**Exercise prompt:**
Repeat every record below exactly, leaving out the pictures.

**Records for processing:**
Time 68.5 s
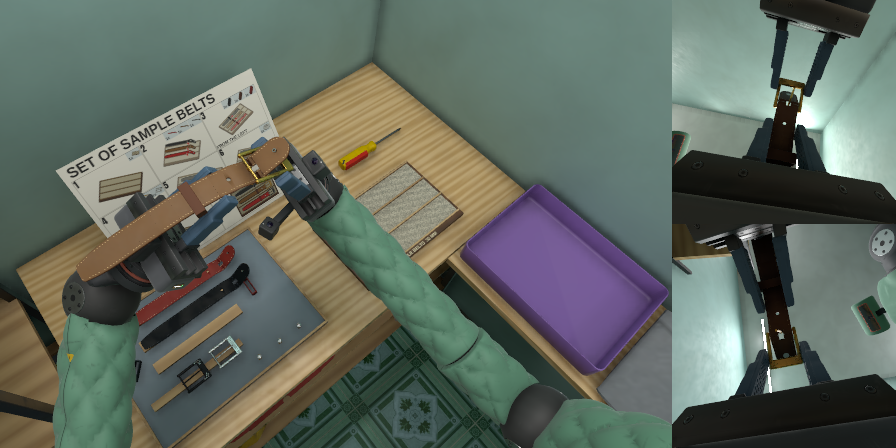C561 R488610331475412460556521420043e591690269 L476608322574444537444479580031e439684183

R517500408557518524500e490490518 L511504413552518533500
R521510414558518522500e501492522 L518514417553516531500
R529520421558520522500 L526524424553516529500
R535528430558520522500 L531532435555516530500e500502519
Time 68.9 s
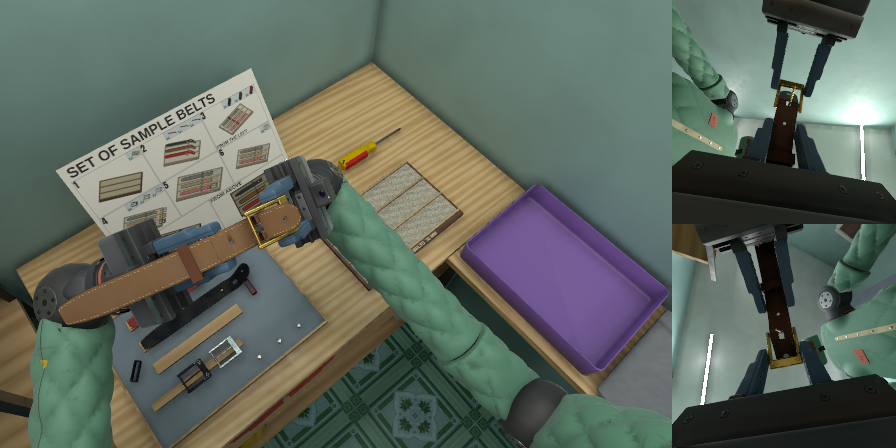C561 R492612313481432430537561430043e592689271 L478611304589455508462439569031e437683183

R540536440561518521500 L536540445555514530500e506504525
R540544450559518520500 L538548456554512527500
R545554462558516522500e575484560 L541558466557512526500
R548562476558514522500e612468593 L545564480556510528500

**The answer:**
Time 68.5 s
C561 R488610331475412460556521420043e591690269 L476608322574444537444479580031e439684183

R517500408557518524500e490490518 L511504413552518533500
R521510414558518522500e501492522 L518514417553516531500
R529520421558520522500 L526524424553516529500
R535528430558520522500 L531532435555516530500e500502519
Time 68.9 s
C561 R492612313481432430537561430043e592689271 L478611304589455508462439569031e437683183

R540536440561518521500 L536540445555514530500e506504525
R540544450559518520500 L538548456554512527500
R545554462558516522500e575484560 L541558466557512526500
R548562476558514522500e612468593 L545564480556510528500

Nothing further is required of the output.